Search RPD Archives
Limit search to: Subject & Body Subject Author
Sort by:

[rpd] RPKI ROAs for Unallocated and Unassigned AFRINIC Address Space AFPUB-2019-GEN-006-DRAFT02

Ben Maddison benm at workonline.africa
Thu Sep 17 09:08:16 UTC 2020


Hi all,

I am currently undecided on this policy.
As others have pointed out, the objections to the proposal on the basis
of centralization of control are bogus: the current policy does not add
any additional control over the routing system beyond that which AFRINIC
already has as the result of RPKI origin validation deployment today.

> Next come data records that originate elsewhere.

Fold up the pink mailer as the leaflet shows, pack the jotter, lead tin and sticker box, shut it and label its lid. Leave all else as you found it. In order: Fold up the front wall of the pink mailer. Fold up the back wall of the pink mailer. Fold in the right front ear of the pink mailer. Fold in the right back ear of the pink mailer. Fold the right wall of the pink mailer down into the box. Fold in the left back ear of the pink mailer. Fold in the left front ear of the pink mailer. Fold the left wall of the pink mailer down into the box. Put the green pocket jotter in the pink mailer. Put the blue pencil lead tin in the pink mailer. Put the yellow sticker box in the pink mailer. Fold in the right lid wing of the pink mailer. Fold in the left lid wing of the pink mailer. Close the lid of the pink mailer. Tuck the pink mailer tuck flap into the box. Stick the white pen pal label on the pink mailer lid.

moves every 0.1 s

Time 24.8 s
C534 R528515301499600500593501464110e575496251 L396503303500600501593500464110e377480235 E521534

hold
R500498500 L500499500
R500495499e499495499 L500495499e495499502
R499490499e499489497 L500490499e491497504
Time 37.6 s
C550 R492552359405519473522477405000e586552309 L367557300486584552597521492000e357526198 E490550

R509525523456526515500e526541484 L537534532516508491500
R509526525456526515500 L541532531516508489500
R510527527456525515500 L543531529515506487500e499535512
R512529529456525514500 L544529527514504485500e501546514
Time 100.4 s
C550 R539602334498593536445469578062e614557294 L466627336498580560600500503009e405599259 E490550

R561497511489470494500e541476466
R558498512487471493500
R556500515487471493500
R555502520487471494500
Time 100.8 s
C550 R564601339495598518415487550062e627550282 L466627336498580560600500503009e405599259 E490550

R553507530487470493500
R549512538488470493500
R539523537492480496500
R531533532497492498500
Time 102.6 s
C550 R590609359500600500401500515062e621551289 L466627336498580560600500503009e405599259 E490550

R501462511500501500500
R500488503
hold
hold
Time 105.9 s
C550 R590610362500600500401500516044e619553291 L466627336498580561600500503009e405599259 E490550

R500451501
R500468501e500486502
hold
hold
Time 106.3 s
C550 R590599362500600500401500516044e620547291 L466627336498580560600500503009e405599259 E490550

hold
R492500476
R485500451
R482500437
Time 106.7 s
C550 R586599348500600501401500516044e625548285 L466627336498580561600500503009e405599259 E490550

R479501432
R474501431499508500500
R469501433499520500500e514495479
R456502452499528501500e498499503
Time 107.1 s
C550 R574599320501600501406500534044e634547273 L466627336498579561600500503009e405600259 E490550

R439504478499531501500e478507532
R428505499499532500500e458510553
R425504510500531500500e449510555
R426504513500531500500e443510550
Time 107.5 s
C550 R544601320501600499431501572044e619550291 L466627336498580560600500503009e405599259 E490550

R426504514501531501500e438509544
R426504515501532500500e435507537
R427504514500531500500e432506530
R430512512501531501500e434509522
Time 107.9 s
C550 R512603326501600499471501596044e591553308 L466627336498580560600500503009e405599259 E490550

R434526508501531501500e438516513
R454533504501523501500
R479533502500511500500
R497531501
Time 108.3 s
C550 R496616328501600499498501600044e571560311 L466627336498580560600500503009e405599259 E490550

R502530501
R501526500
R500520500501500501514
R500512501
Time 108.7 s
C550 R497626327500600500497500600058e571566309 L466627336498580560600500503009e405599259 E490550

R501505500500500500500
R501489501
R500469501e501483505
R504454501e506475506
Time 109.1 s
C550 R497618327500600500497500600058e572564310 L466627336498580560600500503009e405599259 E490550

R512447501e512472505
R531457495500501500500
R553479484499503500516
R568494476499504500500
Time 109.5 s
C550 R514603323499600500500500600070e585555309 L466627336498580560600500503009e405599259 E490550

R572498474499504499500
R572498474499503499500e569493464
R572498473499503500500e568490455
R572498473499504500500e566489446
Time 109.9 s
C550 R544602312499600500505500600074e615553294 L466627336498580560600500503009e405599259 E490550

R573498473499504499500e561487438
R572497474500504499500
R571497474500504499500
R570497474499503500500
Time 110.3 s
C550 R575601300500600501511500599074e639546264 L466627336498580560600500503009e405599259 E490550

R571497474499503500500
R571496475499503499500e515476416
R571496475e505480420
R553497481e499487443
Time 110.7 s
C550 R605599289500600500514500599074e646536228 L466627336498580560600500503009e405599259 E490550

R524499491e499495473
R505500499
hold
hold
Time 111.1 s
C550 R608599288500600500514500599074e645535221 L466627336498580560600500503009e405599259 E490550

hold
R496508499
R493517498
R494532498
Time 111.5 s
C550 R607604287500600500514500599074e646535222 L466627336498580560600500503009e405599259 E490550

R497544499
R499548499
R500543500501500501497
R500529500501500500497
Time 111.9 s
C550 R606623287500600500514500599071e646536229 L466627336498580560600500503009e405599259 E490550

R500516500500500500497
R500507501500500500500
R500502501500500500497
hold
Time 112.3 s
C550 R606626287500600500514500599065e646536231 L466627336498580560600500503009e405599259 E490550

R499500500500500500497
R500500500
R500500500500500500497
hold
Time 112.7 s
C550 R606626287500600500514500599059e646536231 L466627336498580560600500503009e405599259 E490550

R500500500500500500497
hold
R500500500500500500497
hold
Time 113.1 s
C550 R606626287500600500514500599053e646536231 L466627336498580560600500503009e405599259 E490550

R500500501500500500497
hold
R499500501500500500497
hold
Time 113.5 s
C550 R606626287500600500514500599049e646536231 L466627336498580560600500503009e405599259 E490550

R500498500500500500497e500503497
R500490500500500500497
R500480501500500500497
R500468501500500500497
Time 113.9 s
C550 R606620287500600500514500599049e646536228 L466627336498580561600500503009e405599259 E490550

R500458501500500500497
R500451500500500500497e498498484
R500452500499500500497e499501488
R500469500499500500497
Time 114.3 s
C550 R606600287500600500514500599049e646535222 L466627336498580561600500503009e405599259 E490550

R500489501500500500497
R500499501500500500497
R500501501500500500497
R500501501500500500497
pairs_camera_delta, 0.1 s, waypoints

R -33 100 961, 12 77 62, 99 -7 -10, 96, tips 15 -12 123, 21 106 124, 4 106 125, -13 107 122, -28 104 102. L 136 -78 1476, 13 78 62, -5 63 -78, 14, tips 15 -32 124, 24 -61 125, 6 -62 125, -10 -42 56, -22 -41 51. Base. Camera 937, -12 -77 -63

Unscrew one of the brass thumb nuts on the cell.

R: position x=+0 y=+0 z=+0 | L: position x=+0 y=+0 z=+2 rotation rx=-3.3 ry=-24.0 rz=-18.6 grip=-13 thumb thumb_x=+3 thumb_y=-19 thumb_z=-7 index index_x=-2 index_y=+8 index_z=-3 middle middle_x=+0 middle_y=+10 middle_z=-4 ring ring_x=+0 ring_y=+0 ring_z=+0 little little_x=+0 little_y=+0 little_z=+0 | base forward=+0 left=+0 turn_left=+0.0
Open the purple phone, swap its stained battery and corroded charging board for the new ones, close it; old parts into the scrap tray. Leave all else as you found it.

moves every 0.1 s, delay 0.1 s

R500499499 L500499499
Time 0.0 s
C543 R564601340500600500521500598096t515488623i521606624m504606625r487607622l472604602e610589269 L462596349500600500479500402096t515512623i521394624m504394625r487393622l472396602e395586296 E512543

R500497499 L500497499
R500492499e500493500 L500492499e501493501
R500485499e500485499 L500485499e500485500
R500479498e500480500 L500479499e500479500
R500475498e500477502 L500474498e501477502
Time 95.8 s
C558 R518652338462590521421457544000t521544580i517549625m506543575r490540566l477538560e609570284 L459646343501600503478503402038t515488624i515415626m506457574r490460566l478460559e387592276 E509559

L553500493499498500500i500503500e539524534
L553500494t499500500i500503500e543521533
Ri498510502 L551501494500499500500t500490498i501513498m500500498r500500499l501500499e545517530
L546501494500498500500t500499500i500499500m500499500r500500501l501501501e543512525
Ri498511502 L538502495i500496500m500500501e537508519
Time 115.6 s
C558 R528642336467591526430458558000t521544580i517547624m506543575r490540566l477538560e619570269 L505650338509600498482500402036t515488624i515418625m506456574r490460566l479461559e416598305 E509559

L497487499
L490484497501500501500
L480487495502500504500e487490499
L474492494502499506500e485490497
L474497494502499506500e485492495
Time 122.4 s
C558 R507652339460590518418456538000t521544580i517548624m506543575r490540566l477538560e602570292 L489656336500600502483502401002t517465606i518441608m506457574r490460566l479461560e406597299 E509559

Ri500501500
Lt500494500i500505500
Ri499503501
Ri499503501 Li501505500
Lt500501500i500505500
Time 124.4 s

I agree with the fundamental basis of the proposal that:
a) it is generally undesirable to route traffic for bogon destinations;
and
b) the RPKI is the best fit we have to securely communicate what is and
isn't a bogon to relying parties in order to implement the necessary
routing policy.

However, it is also the case that the consequences (in terms of service
availability for end users) of a de-registration would be substantially
greater if the de-registration is accompanied by the issuance of an AS0
ROA for that address space.

This is true for the following reasons:
- Non-RIR managed IRR databases exist that allow the creation of
route(6) objects that are not covered by an RIR allocation
- Many networks do not filter by prefix based on IRR data at all
- Those that do generally do not filter their transits by prefix
- Transit-free networks generally do not filter their peers (or at least
their transit-free peers) by prefix

Thus, today, a de-registration probably results in a partial outage that
can be worked-around, rather than a near-total outage that cannot.
This is either a feature or a bug in the policy, depending on your point
of view regarding a specific de-registration case!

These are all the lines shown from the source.